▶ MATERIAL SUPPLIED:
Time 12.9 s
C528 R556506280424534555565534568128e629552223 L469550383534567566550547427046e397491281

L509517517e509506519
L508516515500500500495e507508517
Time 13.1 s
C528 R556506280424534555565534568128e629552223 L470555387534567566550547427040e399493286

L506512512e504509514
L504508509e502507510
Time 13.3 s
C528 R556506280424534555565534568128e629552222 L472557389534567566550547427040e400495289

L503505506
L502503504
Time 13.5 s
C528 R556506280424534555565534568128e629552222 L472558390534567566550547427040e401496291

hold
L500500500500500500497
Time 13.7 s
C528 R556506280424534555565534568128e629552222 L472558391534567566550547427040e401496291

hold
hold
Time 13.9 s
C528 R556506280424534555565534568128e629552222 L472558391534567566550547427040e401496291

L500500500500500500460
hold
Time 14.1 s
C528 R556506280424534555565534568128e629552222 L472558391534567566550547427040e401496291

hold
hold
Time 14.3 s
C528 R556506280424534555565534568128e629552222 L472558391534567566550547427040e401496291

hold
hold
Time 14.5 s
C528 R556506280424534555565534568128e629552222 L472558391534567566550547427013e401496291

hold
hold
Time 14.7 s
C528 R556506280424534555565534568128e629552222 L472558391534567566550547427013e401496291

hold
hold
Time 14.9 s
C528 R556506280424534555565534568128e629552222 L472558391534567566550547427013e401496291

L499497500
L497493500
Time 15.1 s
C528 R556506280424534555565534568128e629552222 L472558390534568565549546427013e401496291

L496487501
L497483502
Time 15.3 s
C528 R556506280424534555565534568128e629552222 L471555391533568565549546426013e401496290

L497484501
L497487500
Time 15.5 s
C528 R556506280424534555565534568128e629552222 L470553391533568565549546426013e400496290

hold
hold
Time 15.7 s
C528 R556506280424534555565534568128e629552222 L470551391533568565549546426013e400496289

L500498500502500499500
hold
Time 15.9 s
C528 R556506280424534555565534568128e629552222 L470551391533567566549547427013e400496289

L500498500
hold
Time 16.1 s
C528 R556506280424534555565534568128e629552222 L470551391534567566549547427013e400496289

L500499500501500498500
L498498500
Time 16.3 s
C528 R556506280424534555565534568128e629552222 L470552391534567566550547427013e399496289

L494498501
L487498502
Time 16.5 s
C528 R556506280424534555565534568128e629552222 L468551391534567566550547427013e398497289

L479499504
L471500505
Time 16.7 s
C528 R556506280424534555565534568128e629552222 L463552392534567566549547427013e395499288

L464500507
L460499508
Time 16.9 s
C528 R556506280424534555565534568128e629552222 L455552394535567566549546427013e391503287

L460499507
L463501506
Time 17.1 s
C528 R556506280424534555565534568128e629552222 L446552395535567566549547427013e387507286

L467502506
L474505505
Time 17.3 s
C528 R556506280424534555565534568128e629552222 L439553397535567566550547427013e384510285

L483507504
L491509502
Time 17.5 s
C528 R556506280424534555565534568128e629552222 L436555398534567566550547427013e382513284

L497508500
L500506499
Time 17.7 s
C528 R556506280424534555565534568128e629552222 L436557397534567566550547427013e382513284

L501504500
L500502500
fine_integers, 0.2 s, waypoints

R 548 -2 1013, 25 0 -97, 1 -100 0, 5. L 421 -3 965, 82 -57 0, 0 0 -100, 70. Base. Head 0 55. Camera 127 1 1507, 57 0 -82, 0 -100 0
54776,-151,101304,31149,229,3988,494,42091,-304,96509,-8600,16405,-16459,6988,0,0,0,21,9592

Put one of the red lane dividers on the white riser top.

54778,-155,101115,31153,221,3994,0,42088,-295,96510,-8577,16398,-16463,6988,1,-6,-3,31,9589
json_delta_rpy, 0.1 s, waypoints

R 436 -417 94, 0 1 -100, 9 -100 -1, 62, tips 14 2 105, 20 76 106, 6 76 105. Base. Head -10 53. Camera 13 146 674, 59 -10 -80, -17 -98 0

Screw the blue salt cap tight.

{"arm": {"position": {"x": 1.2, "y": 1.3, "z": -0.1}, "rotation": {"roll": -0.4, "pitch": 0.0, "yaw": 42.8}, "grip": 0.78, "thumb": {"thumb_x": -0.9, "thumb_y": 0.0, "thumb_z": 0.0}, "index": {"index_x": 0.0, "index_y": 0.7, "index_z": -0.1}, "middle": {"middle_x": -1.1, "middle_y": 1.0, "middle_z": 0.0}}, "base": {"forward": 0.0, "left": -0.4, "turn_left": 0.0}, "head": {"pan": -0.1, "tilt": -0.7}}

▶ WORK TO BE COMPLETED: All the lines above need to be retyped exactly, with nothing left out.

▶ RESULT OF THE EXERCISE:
Time 12.9 s
C528 R556506280424534555565534568128e629552223 L469550383534567566550547427046e397491281

L509517517e509506519
L508516515500500500495e507508517
Time 13.1 s
C528 R556506280424534555565534568128e629552223 L470555387534567566550547427040e399493286

L506512512e504509514
L504508509e502507510
Time 13.3 s
C528 R556506280424534555565534568128e629552222 L472557389534567566550547427040e400495289

L503505506
L502503504
Time 13.5 s
C528 R556506280424534555565534568128e629552222 L472558390534567566550547427040e401496291

hold
L500500500500500500497
Time 13.7 s
C528 R556506280424534555565534568128e629552222 L472558391534567566550547427040e401496291

hold
hold
Time 13.9 s
C528 R556506280424534555565534568128e629552222 L472558391534567566550547427040e401496291

L500500500500500500460
hold
Time 14.1 s
C528 R556506280424534555565534568128e629552222 L472558391534567566550547427040e401496291

hold
hold
Time 14.3 s
C528 R556506280424534555565534568128e629552222 L472558391534567566550547427040e401496291

hold
hold
Time 14.5 s
C528 R556506280424534555565534568128e629552222 L472558391534567566550547427013e401496291

hold
hold
Time 14.7 s
C528 R556506280424534555565534568128e629552222 L472558391534567566550547427013e401496291

hold
hold
Time 14.9 s
C528 R556506280424534555565534568128e629552222 L472558391534567566550547427013e401496291

L499497500
L497493500
Time 15.1 s
C528 R556506280424534555565534568128e629552222 L472558390534568565549546427013e401496291

L496487501
L497483502
Time 15.3 s
C528 R556506280424534555565534568128e629552222 L471555391533568565549546426013e401496290

L497484501
L497487500
Time 15.5 s
C528 R556506280424534555565534568128e629552222 L470553391533568565549546426013e400496290

hold
hold
Time 15.7 s
C528 R556506280424534555565534568128e629552222 L470551391533568565549546426013e400496289

L500498500502500499500
hold
Time 15.9 s
C528 R556506280424534555565534568128e629552222 L470551391533567566549547427013e400496289

L500498500
hold
Time 16.1 s
C528 R556506280424534555565534568128e629552222 L470551391534567566549547427013e400496289

L500499500501500498500
L498498500
Time 16.3 s
C528 R556506280424534555565534568128e629552222 L470552391534567566550547427013e399496289

L494498501
L487498502
Time 16.5 s
C528 R556506280424534555565534568128e629552222 L468551391534567566550547427013e398497289

L479499504
L471500505
Time 16.7 s
C528 R556506280424534555565534568128e629552222 L463552392534567566549547427013e395499288

L464500507
L460499508
Time 16.9 s
C528 R556506280424534555565534568128e629552222 L455552394535567566549546427013e391503287

L460499507
L463501506
Time 17.1 s
C528 R556506280424534555565534568128e629552222 L446552395535567566549547427013e387507286

L467502506
L474505505
Time 17.3 s
C528 R556506280424534555565534568128e629552222 L439553397535567566550547427013e384510285

L483507504
L491509502
Time 17.5 s
C528 R556506280424534555565534568128e629552222 L436555398534567566550547427013e382513284

L497508500
L500506499
Time 17.7 s
C528 R556506280424534555565534568128e629552222 L436557397534567566550547427013e382513284

L501504500
L500502500
fine_integers, 0.2 s, waypoints

R 548 -2 1013, 25 0 -97, 1 -100 0, 5. L 421 -3 965, 82 -57 0, 0 0 -100, 70. Base. Head 0 55. Camera 127 1 1507, 57 0 -82, 0 -100 0
54776,-151,101304,31149,229,3988,494,42091,-304,96509,-8600,16405,-16459,6988,0,0,0,21,9592

Put one of the red lane dividers on the white riser top.

54778,-155,101115,31153,221,3994,0,42088,-295,96510,-8577,16398,-16463,6988,1,-6,-3,31,9589
json_delta_rpy, 0.1 s, waypoints

R 436 -417 94, 0 1 -100, 9 -100 -1, 62, tips 14 2 105, 20 76 106, 6 76 105. Base. Head -10 53. Camera 13 146 674, 59 -10 -80, -17 -98 0

Screw the blue salt cap tight.

{"arm": {"position": {"x": 1.2, "y": 1.3, "z": -0.1}, "rotation": {"roll": -0.4, "pitch": 0.0, "yaw": 42.8}, "grip": 0.78, "thumb": {"thumb_x": -0.9, "thumb_y": 0.0, "thumb_z": 0.0}, "index": {"index_x": 0.0, "index_y": 0.7, "index_z": -0.1}, "middle": {"middle_x": -1.1, "middle_y": 1.0, "middle_z": 0.0}}, "base": {"forward": 0.0, "left": -0.4, "turn_left": 0.0}, "head": {"pan": -0.1, "tilt": -0.7}}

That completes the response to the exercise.